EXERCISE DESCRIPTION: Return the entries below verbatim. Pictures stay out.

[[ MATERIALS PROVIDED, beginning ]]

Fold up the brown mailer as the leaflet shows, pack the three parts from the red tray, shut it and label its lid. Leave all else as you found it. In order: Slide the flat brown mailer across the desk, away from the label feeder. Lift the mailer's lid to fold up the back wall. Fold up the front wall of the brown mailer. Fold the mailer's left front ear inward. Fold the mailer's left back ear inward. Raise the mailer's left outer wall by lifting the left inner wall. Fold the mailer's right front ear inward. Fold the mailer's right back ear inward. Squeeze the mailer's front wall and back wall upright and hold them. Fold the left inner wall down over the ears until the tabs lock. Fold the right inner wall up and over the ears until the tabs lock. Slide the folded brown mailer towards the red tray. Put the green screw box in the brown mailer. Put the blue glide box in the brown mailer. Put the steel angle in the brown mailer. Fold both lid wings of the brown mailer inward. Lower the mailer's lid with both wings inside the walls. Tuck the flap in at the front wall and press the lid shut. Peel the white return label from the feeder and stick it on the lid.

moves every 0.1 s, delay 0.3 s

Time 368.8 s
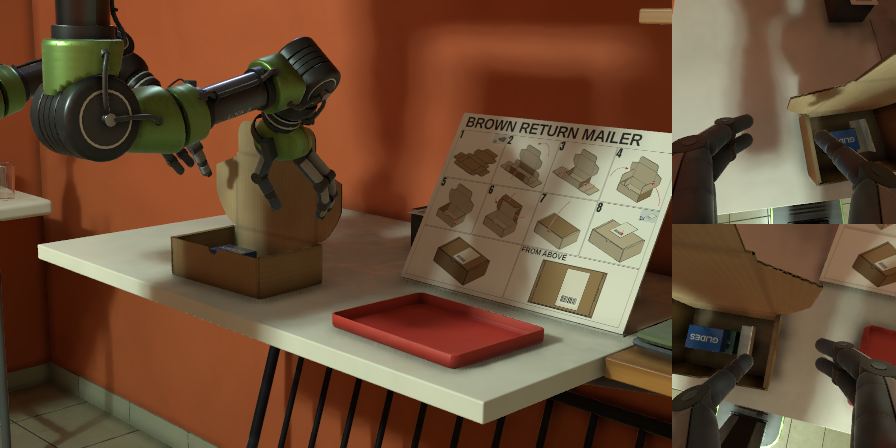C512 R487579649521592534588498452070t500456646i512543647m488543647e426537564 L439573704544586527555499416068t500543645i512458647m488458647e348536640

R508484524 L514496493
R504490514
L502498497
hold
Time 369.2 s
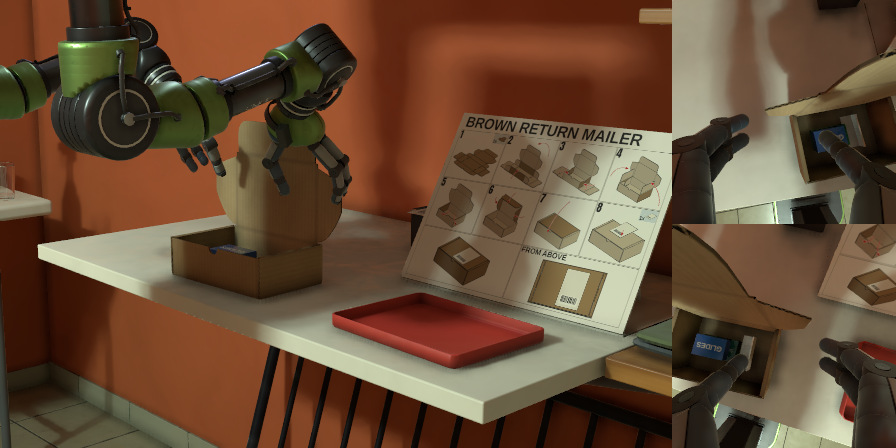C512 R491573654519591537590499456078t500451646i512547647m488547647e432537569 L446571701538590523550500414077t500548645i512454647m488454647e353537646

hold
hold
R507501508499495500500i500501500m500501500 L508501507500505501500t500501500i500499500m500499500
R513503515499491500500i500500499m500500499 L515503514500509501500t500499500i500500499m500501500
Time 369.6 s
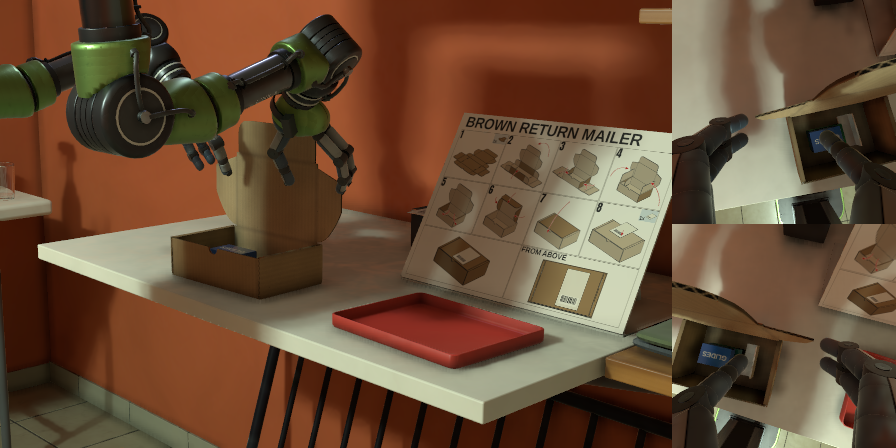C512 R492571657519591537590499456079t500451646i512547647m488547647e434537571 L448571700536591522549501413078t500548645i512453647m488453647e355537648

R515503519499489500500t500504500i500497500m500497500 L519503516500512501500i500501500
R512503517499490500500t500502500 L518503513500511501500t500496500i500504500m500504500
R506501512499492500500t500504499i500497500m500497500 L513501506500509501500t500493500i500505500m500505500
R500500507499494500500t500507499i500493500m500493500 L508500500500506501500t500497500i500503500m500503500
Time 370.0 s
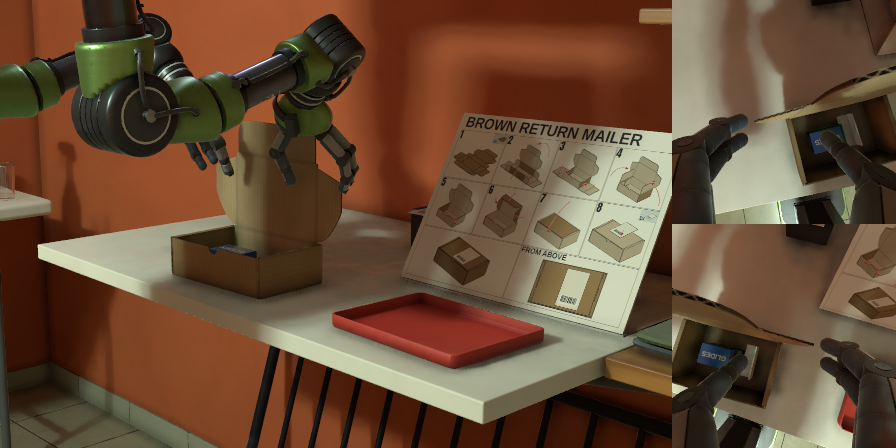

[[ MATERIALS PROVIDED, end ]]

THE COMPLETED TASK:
Fold up the brown mailer as the leaflet shows, pack the three parts from the red tray, shut it and label its lid. Leave all else as you found it. In order: Slide the flat brown mailer across the desk, away from the label feeder. Lift the mailer's lid to fold up the back wall. Fold up the front wall of the brown mailer. Fold the mailer's left front ear inward. Fold the mailer's left back ear inward. Raise the mailer's left outer wall by lifting the left inner wall. Fold the mailer's right front ear inward. Fold the mailer's right back ear inward. Squeeze the mailer's front wall and back wall upright and hold them. Fold the left inner wall down over the ears until the tabs lock. Fold the right inner wall up and over the ears until the tabs lock. Slide the folded brown mailer towards the red tray. Put the green screw box in the brown mailer. Put the blue glide box in the brown mailer. Put the steel angle in the brown mailer. Fold both lid wings of the brown mailer inward. Lower the mailer's lid with both wings inside the walls. Tuck the flap in at the front wall and press the lid shut. Peel the white return label from the feeder and stick it on the lid.

moves every 0.1 s, delay 0.3 s

Time 368.8 s
C512 R487579649521592534588498452070t500456646i512543647m488543647e426537564 L439573704544586527555499416068t500543645i512458647m488458647e348536640

R508484524 L514496493
R504490514
L502498497
hold
Time 369.2 s
C512 R491573654519591537590499456078t500451646i512547647m488547647e432537569 L446571701538590523550500414077t500548645i512454647m488454647e353537646

hold
hold
R507501508499495500500i500501500m500501500 L508501507500505501500t500501500i500499500m500499500
R513503515499491500500i500500499m500500499 L515503514500509501500t500499500i500500499m500501500
Time 369.6 s
C512 R492571657519591537590499456079t500451646i512547647m488547647e434537571 L448571700536591522549501413078t500548645i512453647m488453647e355537648

R515503519499489500500t500504500i500497500m500497500 L519503516500512501500i500501500
R512503517499490500500t500502500 L518503513500511501500t500496500i500504500m500504500
R506501512499492500500t500504499i500497500m500497500 L513501506500509501500t500493500i500505500m500505500
R500500507499494500500t500507499i500493500m500493500 L508500500500506501500t500497500i500503500m500503500
Time 370.0 s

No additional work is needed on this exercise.